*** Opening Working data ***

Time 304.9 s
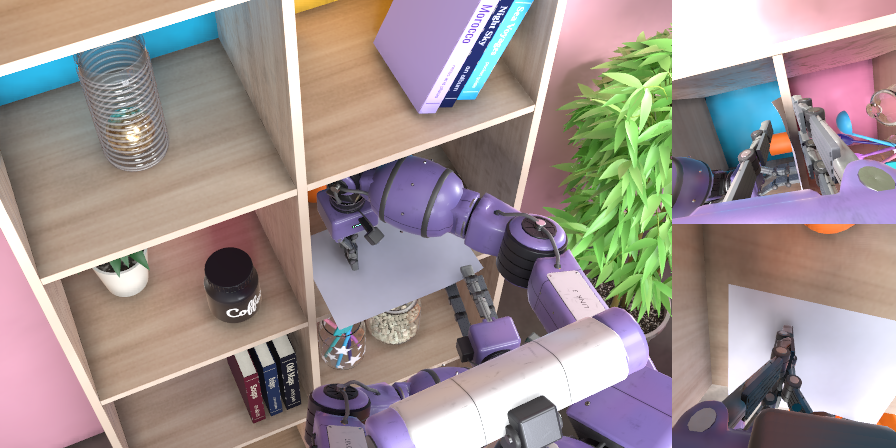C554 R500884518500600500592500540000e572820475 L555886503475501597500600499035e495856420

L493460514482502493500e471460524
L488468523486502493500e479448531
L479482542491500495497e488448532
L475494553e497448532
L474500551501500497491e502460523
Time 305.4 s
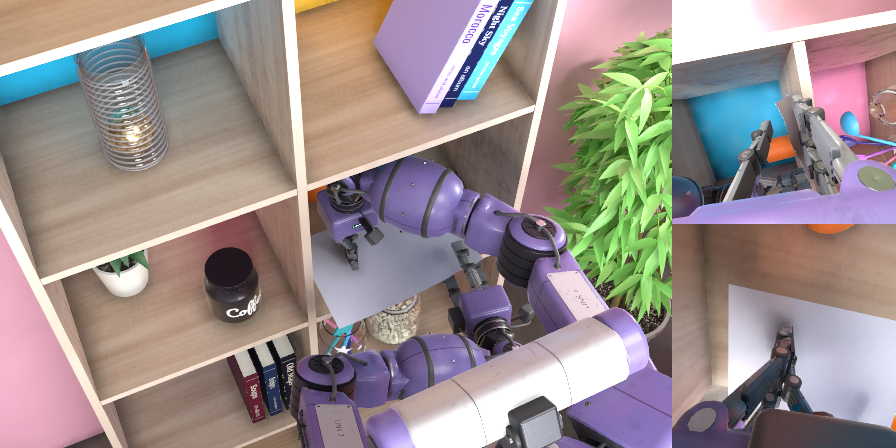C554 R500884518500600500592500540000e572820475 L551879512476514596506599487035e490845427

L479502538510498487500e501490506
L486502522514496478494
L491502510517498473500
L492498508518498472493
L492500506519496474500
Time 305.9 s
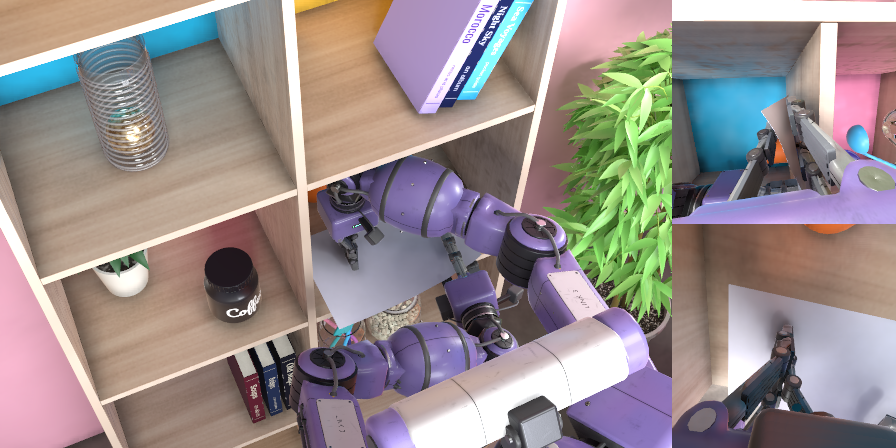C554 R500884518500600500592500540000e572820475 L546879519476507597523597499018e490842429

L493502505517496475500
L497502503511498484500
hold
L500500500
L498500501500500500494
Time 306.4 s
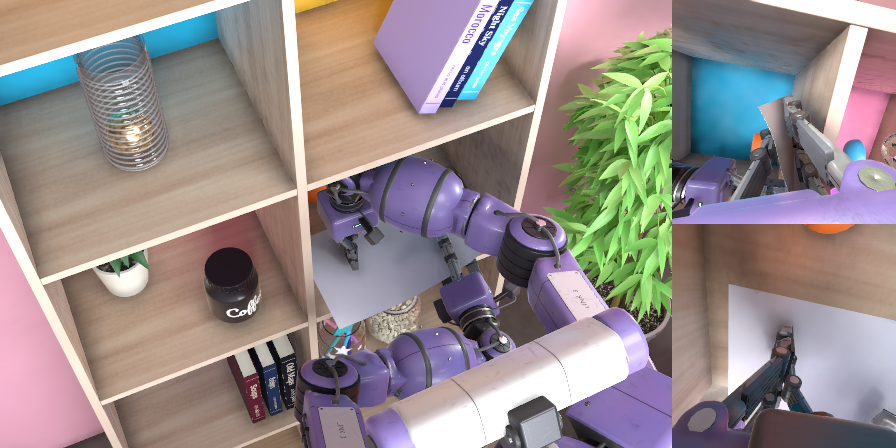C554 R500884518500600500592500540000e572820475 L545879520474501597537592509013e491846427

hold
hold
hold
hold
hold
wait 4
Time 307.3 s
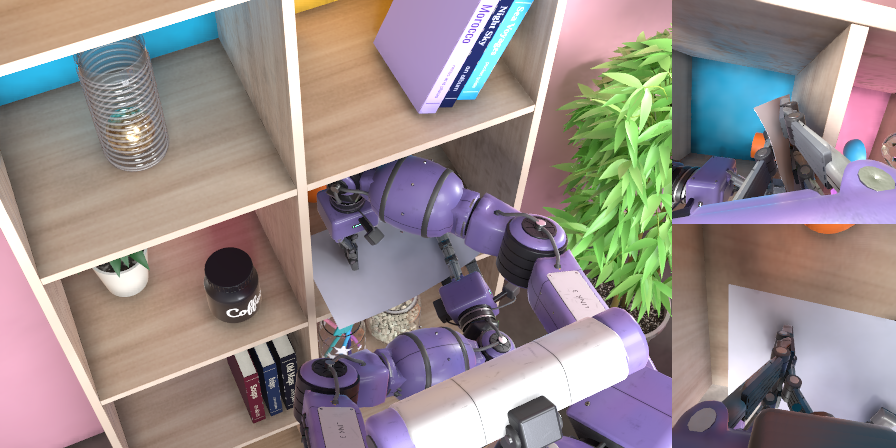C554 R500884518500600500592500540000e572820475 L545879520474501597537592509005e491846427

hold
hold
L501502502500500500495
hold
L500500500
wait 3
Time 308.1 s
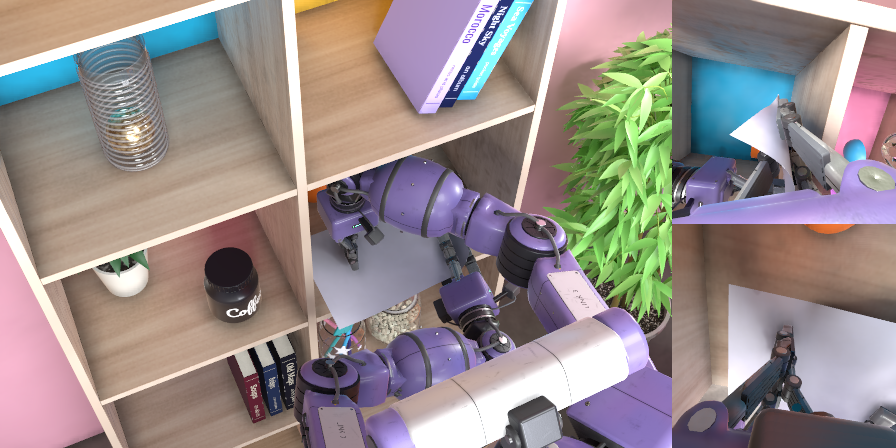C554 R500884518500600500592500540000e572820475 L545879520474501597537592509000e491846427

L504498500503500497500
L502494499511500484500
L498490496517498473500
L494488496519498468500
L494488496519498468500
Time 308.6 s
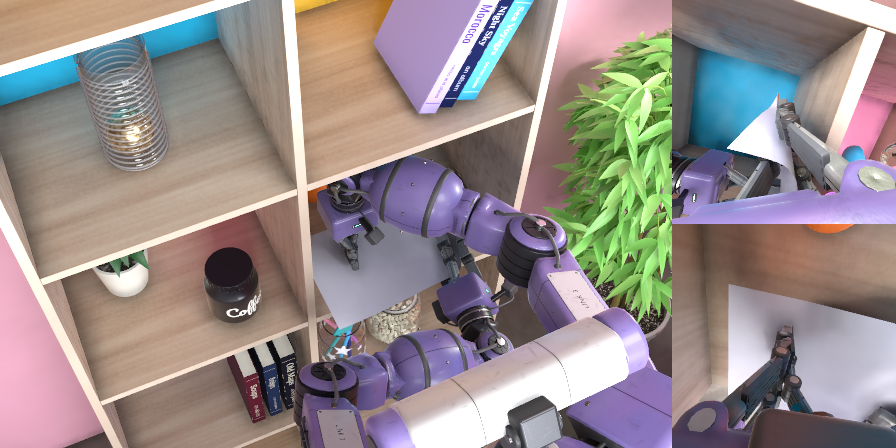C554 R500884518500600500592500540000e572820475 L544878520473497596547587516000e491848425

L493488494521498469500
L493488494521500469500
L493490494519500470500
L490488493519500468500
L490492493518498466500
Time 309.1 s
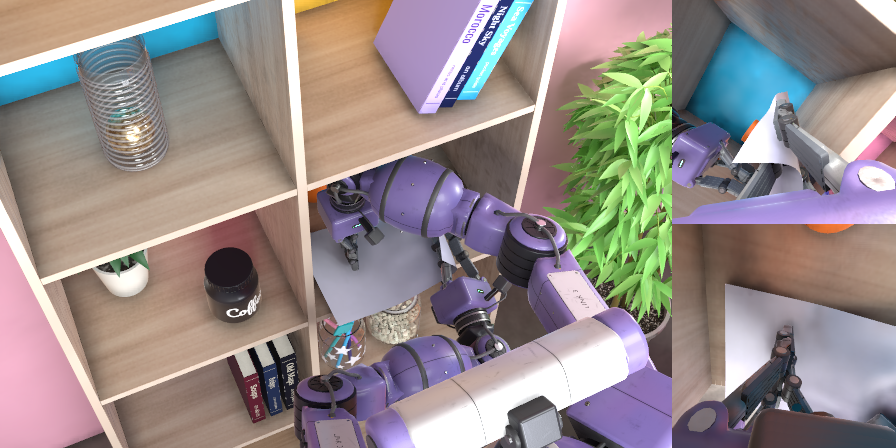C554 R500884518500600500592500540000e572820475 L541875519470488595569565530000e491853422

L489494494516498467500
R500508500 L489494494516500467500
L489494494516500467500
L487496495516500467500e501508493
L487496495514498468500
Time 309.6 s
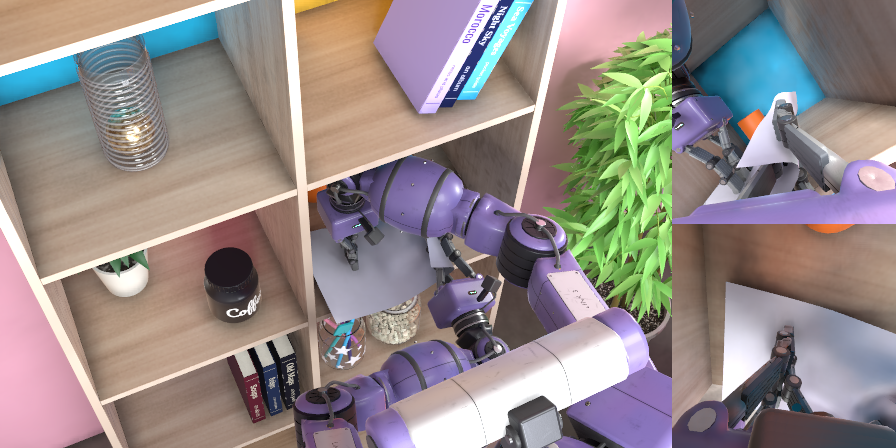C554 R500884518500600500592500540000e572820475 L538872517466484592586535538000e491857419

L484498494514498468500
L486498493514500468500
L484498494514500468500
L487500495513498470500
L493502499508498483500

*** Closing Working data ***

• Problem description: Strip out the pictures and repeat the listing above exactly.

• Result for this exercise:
Time 304.9 s
C554 R500884518500600500592500540000e572820475 L555886503475501597500600499035e495856420

L493460514482502493500e471460524
L488468523486502493500e479448531
L479482542491500495497e488448532
L475494553e497448532
L474500551501500497491e502460523
Time 305.4 s
C554 R500884518500600500592500540000e572820475 L551879512476514596506599487035e490845427

L479502538510498487500e501490506
L486502522514496478494
L491502510517498473500
L492498508518498472493
L492500506519496474500
Time 305.9 s
C554 R500884518500600500592500540000e572820475 L546879519476507597523597499018e490842429

L493502505517496475500
L497502503511498484500
hold
L500500500
L498500501500500500494
Time 306.4 s
C554 R500884518500600500592500540000e572820475 L545879520474501597537592509013e491846427

hold
hold
hold
hold
hold
wait 4
Time 307.3 s
C554 R500884518500600500592500540000e572820475 L545879520474501597537592509005e491846427

hold
hold
L501502502500500500495
hold
L500500500
wait 3
Time 308.1 s
C554 R500884518500600500592500540000e572820475 L545879520474501597537592509000e491846427

L504498500503500497500
L502494499511500484500
L498490496517498473500
L494488496519498468500
L494488496519498468500
Time 308.6 s
C554 R500884518500600500592500540000e572820475 L544878520473497596547587516000e491848425

L493488494521498469500
L493488494521500469500
L493490494519500470500
L490488493519500468500
L490492493518498466500
Time 309.1 s
C554 R500884518500600500592500540000e572820475 L541875519470488595569565530000e491853422

L489494494516498467500
R500508500 L489494494516500467500
L489494494516500467500
L487496495516500467500e501508493
L487496495514498468500
Time 309.6 s
C554 R500884518500600500592500540000e572820475 L538872517466484592586535538000e491857419

L484498494514498468500
L486498493514500468500
L484498494514500468500
L487500495513498470500
L493502499508498483500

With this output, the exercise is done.